The purpose was not to learn to read English, but to have a written guide to help themselves learn the spoken language - an informal pronouncing dictionary. The members of the group listened repeatedly to native English speaking volunteers (with different regional accents), learned the sound of it by heart, then voted on various solutions to the problem of using Spanish letter-sound correspondences as a way to write spoken English.

In part, the system used doubled vowels to suggest length, as in yuu for /ju:/, and letters were assigned by following their phonological restrictions in Spanish: sometimes to suggest the stress pattern, sometimes to represent non-allowed sound placement, sometimes to use actual Spanish alphabetic-sound correspondence, as in ll for /zh/.

Following are a few examples:
jullulib? (Where d'you live?)
Evri bari guants tulem. (Everybody wants to learn)
nou bari. (nobody) llnou juer (nowhere)
samdel (some day)
enai wan to du rait. (and I want you to do right)
ai ou yuu. (I owe you) to loon. (the law)
This system was complicated by the fact that the workers were bilingual in Spanish and Tarascan. Kalmar says that a hybrid Tarascan /tə'raas kən / alphabet had been devised in 1939 by Swadesh, Lathrop, and Pike, as part of the Tarascan Project. (p.108) "The Tarascan Project became the showpiece of adult biliteracy campaigns ... elevated [by UNESCO, 1948] to paradigmatic status as a model for how to conduct adult biliteracy campaigns in third world countries .... The Tarascan Project established once and for all that indios - illiterate indigenous monolingual adults - could learn to read and write both their own language and the metropolitan language in less than a month or two - provided both languages were systematically coded in a single alphabet deliberately designed to be as hybrid as possible, on the principle of one letter, one hybrid phoneme."

Kalmar, who first heard English in Australia when he entered first grade, comments that he did not see Tarascan in written form until 1982 and this complicated his understanding of the alphabet he was reporting about. He wrote (p. 111) "Spanish is my first language, but I am more literate in English than in Spanish. I never seemed able to shake my mind sufficiently free of English literacy to hear English from the outside - the way it sounds to Spanish (let along Tarascan) ears innocent of English spelling. I was never able to predict which of various possible transcriptions they would choose as the best. Except for some simple monosyllables such as frend or mach [much], I was surprised by the strings of letters that the authors of [these] texts actually chose." . Nonetheless, the author, a trained linguist, then analyzed these solutions and concluded that they were systematic and practical.

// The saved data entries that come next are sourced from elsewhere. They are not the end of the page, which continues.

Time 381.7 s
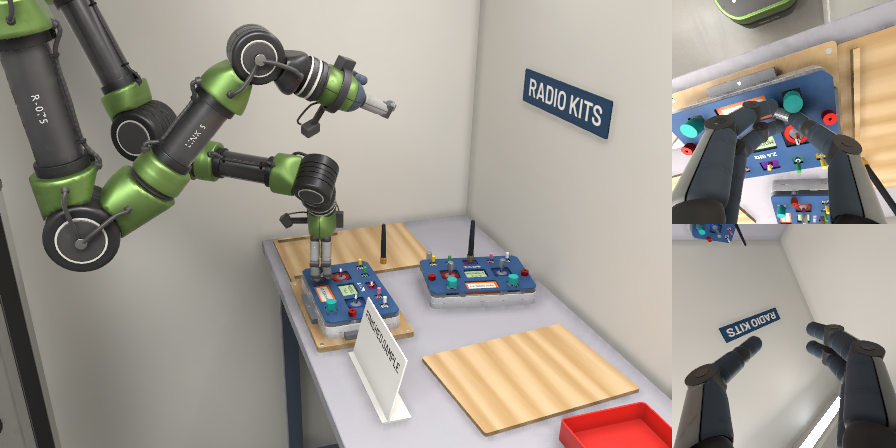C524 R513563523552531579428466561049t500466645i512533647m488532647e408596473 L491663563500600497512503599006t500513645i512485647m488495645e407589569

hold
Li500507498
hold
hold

COMMENT: The book provides an interesting presentation of the efforts of Mexican migrant workers to render spoken English. While I don't really see how it could help them learn to READ English, I do, indeed see how it could help them SPEAK it, by providing them a usable prompt to oral memory.


Letters are welcomed on any matters raised by items appearing In the JSSS, or on a spelling related discussion group, or on any observations relating to spelling that readers may wish to report.

Toward a "house style" Steve writes, and I agree:
1 would like to see the society endorse one mild reform notation. This way we could start writing our own publications in this notation. We currently have about four candidates The forth notation has received little attention. It similar to the one that Valerie endorses. One that spells the same vowel sound up to four different ways. Laubach used such a system. We know that we can correctly write about 80% of the words in English with a little over 100 rules. If we accept 20 high frequency sight words and 40 rules we can probably correctly spell 85% of the words in three tries. One of the purposes of a new writing system is to identify the words most in need of respelling.

I rather like that idea - but I like even better the last approach that Steve suggests: ...
starting with phonetic English and deconstructing it by the addition of exception rules. What this suggests is that a person can quickly write phonetic English or by the application of the exception rules write something closer to traditional English.

Yes - I think that the public (including teachers) could and would accept this: a sort of "Quick-Start Written English" (analogous to the "quick-start" introductory pages at the beginning of computer-manuals: enough to get you started as a user, so that you can do some important things and then you can go on to learn the remainder of the material as your needs demand and as your time permits.) This sort of thing seems (to me) easier to sell (to a dubious and tradition-minded public) than anything which looks to them like simply changing/getting rid of the familiar ABC or the familiar (if stupid) ways in which we have come to use it. People would accept it, (particularly teachers), 1 think, because we could portray this system as a firm, orderly "bridge" for sure progress over difficulties (People fear a "new spelling" in large part because they imagine this must mean chaos. So show how it means ordered progress.) How I would like to see all this portrayed to the public and especially to teachers/ administrators:

BRIDGES INTO LITERACY. Where bridges stands for "Beginners' Road Into Directly Grasping English Spelling")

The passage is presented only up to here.